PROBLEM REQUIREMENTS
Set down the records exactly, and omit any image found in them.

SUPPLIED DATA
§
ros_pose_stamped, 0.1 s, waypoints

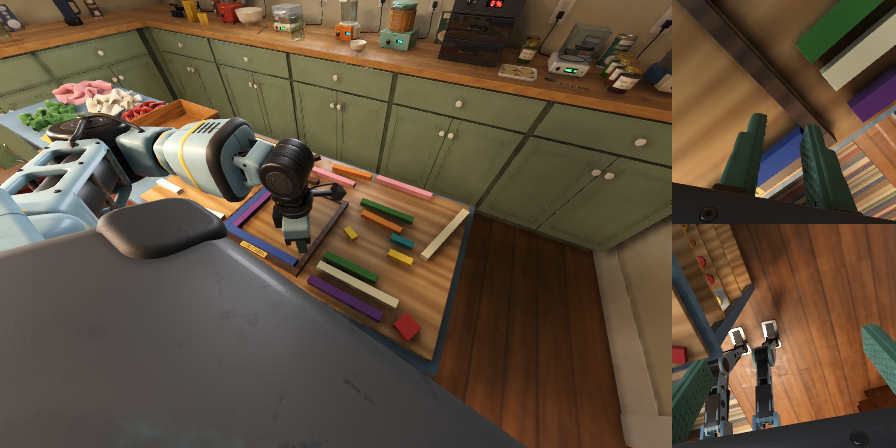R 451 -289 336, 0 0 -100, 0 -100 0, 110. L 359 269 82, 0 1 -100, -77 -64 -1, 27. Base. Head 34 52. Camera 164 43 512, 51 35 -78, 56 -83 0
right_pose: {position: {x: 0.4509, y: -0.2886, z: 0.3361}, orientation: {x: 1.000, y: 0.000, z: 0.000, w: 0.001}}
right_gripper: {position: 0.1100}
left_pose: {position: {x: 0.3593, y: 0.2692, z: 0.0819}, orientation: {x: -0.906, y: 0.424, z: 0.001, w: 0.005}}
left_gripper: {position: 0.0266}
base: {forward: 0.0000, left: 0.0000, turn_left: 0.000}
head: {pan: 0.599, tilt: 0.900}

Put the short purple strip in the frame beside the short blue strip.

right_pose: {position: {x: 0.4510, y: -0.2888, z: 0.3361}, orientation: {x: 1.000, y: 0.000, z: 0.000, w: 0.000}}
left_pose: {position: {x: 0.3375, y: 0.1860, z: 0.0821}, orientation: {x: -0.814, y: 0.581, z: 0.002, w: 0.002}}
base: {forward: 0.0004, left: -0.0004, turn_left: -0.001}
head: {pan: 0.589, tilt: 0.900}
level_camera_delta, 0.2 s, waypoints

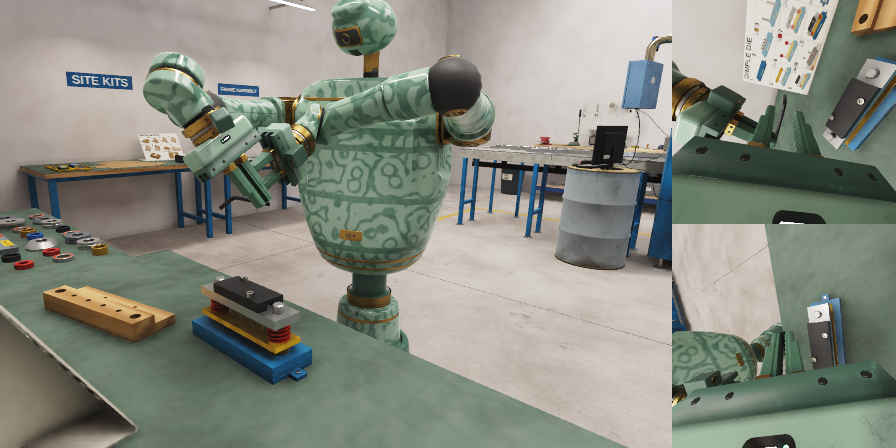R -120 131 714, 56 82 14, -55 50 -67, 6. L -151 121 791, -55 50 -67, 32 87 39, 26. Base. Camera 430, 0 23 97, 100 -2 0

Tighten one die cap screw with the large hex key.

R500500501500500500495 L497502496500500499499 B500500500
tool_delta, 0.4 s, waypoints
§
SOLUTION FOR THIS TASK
ros_pose_stamped, 0.1 s, waypoints

R 451 -289 336, 0 0 -100, 0 -100 0, 110. L 359 269 82, 0 1 -100, -77 -64 -1, 27. Base. Head 34 52. Camera 164 43 512, 51 35 -78, 56 -83 0
right_pose: {position: {x: 0.4509, y: -0.2886, z: 0.3361}, orientation: {x: 1.000, y: 0.000, z: 0.000, w: 0.001}}
right_gripper: {position: 0.1100}
left_pose: {position: {x: 0.3593, y: 0.2692, z: 0.0819}, orientation: {x: -0.906, y: 0.424, z: 0.001, w: 0.005}}
left_gripper: {position: 0.0266}
base: {forward: 0.0000, left: 0.0000, turn_left: 0.000}
head: {pan: 0.599, tilt: 0.900}

Put the short purple strip in the frame beside the short blue strip.

right_pose: {position: {x: 0.4510, y: -0.2888, z: 0.3361}, orientation: {x: 1.000, y: 0.000, z: 0.000, w: 0.000}}
left_pose: {position: {x: 0.3375, y: 0.1860, z: 0.0821}, orientation: {x: -0.814, y: 0.581, z: 0.002, w: 0.002}}
base: {forward: 0.0004, left: -0.0004, turn_left: -0.001}
head: {pan: 0.589, tilt: 0.900}
level_camera_delta, 0.2 s, waypoints

R -120 131 714, 56 82 14, -55 50 -67, 6. L -151 121 791, -55 50 -67, 32 87 39, 26. Base. Camera 430, 0 23 97, 100 -2 0

Tighten one die cap screw with the large hex key.

R500500501500500500495 L497502496500500499499 B500500500
tool_delta, 0.4 s, waypoints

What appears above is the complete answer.